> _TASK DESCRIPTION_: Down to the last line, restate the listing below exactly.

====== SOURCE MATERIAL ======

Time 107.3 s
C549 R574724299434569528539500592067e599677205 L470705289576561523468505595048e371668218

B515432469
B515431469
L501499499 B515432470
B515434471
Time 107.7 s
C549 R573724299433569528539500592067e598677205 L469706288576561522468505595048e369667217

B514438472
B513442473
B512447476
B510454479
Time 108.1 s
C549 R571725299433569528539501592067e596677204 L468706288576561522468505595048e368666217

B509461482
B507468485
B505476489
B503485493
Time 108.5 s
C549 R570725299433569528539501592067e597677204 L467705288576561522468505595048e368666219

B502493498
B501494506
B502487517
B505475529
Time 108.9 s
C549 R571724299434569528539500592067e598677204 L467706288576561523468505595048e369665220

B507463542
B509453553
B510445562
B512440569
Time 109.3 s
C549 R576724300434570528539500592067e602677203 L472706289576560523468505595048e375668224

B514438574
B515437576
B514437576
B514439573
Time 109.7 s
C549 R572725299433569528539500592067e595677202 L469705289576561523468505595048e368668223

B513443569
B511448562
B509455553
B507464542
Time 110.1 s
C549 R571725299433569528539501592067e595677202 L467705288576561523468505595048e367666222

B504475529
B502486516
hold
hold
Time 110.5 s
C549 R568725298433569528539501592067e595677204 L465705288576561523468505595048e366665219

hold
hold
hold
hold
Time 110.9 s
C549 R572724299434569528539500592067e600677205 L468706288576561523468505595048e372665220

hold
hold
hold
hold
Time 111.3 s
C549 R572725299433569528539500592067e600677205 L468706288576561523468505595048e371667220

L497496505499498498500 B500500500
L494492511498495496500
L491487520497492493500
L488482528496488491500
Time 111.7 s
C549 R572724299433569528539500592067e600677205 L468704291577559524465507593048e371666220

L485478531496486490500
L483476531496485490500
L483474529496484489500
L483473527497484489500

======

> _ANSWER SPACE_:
Time 107.3 s
C549 R574724299434569528539500592067e599677205 L470705289576561523468505595048e371668218

B515432469
B515431469
L501499499 B515432470
B515434471
Time 107.7 s
C549 R573724299433569528539500592067e598677205 L469706288576561522468505595048e369667217

B514438472
B513442473
B512447476
B510454479
Time 108.1 s
C549 R571725299433569528539501592067e596677204 L468706288576561522468505595048e368666217

B509461482
B507468485
B505476489
B503485493
Time 108.5 s
C549 R570725299433569528539501592067e597677204 L467705288576561522468505595048e368666219

B502493498
B501494506
B502487517
B505475529
Time 108.9 s
C549 R571724299434569528539500592067e598677204 L467706288576561523468505595048e369665220

B507463542
B509453553
B510445562
B512440569
Time 109.3 s
C549 R576724300434570528539500592067e602677203 L472706289576560523468505595048e375668224

B514438574
B515437576
B514437576
B514439573
Time 109.7 s
C549 R572725299433569528539500592067e595677202 L469705289576561523468505595048e368668223

B513443569
B511448562
B509455553
B507464542
Time 110.1 s
C549 R571725299433569528539501592067e595677202 L467705288576561523468505595048e367666222

B504475529
B502486516
hold
hold
Time 110.5 s
C549 R568725298433569528539501592067e595677204 L465705288576561523468505595048e366665219

hold
hold
hold
hold
Time 110.9 s
C549 R572724299434569528539500592067e600677205 L468706288576561523468505595048e372665220

hold
hold
hold
hold
Time 111.3 s
C549 R572725299433569528539500592067e600677205 L468706288576561523468505595048e371667220

L497496505499498498500 B500500500
L494492511498495496500
L491487520497492493500
L488482528496488491500
Time 111.7 s
C549 R572724299433569528539500592067e600677205 L468704291577559524465507593048e371666220

L485478531496486490500
L483476531496485490500
L483474529496484489500
L483473527497484489500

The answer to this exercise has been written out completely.